Version 5.x has been out of support since December 13, 2022, and this corresponding section of the documentation is no longer maintained. We strongly recommend upgrading to a supported version.

Using JWTs

On ASP.NET Core, you typically use the JWT authentication handler for validating JWT bearer tokens.

Validating a JWT token

First you need add a reference to the authentication handler to your API project:

<PackageReference Include="Microsoft.AspNetCore.Authentication.JwtBearer" />

If all you care about, is making sure that an access token comes from your trusted IdentityServer, the following snippet shows the typical JWT validation configuration for ASP.NET Core:

public class Startup
{
    public void ConfigureServices(IServiceCollection services)
    {
        services.AddAuthentication(JwtBearerDefaults.AuthenticationScheme)
            .AddJwtBearer(options =>
            {
                // base-address of your identityserver
                options.Authority = "https://demo.duendesoftware.com";

                // audience is optional, make sure you read the following paragraphs
                // to understand your options
                options.TokenValidationParameters.ValidateAudience = false;

                // it's recommended to check the type header to avoid "JWT confusion" attacks
                options.TokenValidationParameters.ValidTypes = new[] { "at+jwt" };
            });
    }
}

On .NET Core 3.1 you need to manually reference the System.IdentityModel.Tokens.Jwt Nuget package version 5.6 to be able to check the type header.

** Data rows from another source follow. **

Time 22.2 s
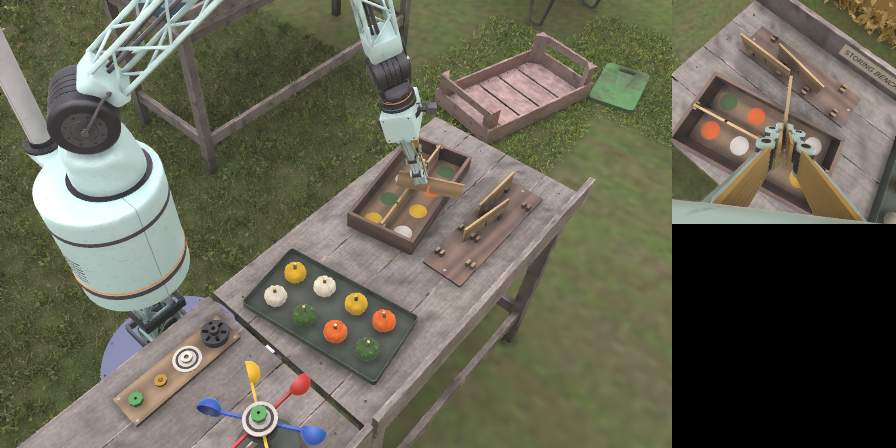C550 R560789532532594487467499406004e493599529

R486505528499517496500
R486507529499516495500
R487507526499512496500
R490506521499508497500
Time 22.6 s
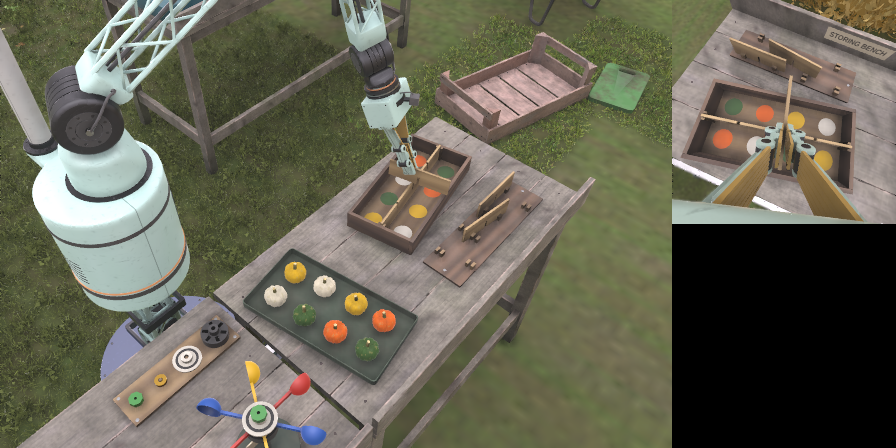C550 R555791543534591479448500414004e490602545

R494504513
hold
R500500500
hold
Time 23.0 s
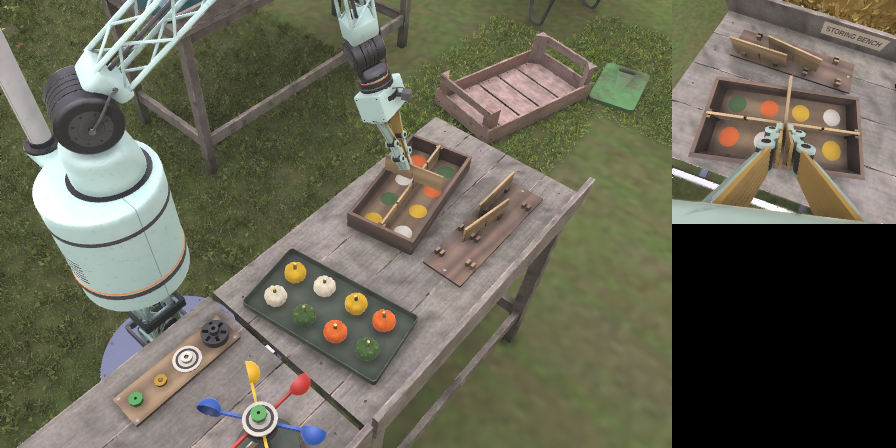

Adding audience validation

Simply making sure that the token is coming from a trusted issuer is not good enough for most cases. In more complex systems, you will have multiple resources and multiple clients. Not every client might be authorized to access every resource.

In OAuth there are two complementary mechanisms to embed more information about the “functionality” that the token is for - audience and scope (see defining resources for more information).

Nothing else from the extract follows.